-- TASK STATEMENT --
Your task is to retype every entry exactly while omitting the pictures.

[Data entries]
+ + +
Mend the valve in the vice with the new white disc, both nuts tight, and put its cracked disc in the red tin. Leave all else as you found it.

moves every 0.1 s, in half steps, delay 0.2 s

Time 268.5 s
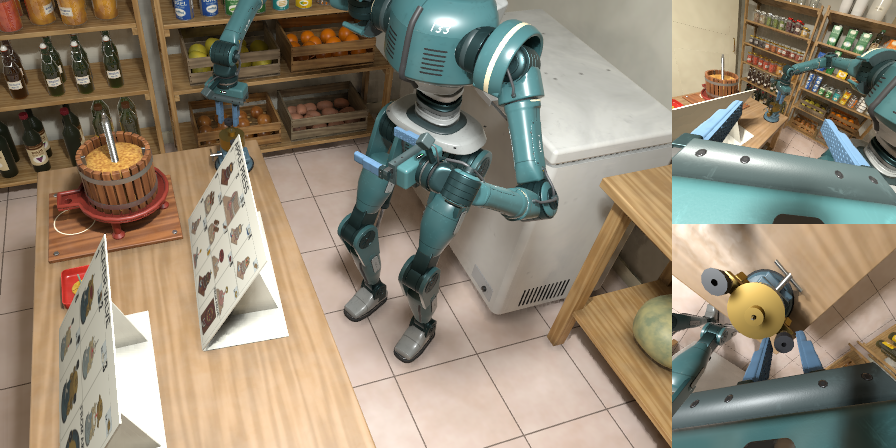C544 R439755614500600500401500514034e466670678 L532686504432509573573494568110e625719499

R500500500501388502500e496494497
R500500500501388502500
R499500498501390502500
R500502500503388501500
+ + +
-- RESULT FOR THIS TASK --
Mend the valve in the vice with the new white disc, both nuts tight, and put its cracked disc in the red tin. Leave all else as you found it.

moves every 0.1 s, in half steps, delay 0.2 s

Time 268.5 s
C544 R439755614500600500401500514034e466670678 L532686504432509573573494568110e625719499

R500500500501388502500e496494497
R500500500501388502500
R499500498501390502500
R500502500503388501500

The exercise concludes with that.